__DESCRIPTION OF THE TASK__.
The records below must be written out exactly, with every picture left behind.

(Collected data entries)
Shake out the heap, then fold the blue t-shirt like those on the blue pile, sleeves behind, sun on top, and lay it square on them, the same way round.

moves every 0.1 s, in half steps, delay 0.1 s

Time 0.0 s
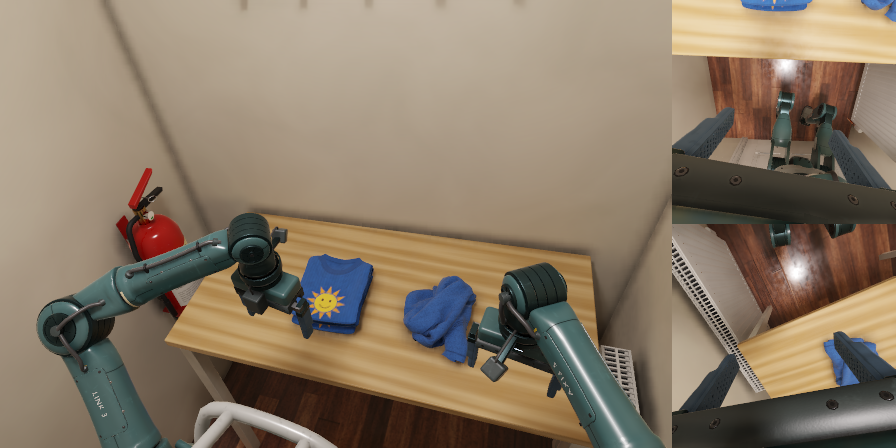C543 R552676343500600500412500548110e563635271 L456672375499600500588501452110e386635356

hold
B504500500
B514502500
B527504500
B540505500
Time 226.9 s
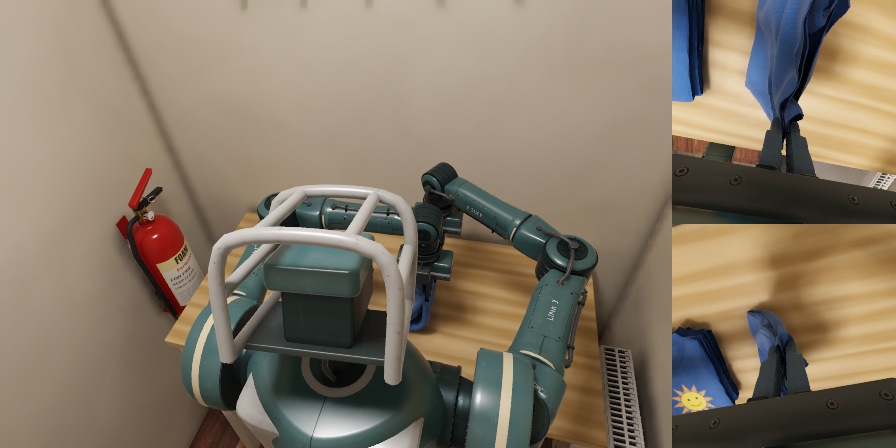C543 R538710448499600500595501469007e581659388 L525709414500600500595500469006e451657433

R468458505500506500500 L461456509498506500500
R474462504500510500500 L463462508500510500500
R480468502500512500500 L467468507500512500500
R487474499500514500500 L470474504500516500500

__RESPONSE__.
Shake out the heap, then fold the blue t-shirt like those on the blue pile, sleeves behind, sun on top, and lay it square on them, the same way round.

moves every 0.1 s, in half steps, delay 0.1 s

Time 0.0 s
C543 R552676343500600500412500548110e563635271 L456672375499600500588501452110e386635356

hold
B504500500
B514502500
B527504500
B540505500
Time 226.9 s
C543 R538710448499600500595501469007e581659388 L525709414500600500595500469006e451657433

R468458505500506500500 L461456509498506500500
R474462504500510500500 L463462508500510500500
R480468502500512500500 L467468507500512500500
R487474499500514500500 L470474504500516500500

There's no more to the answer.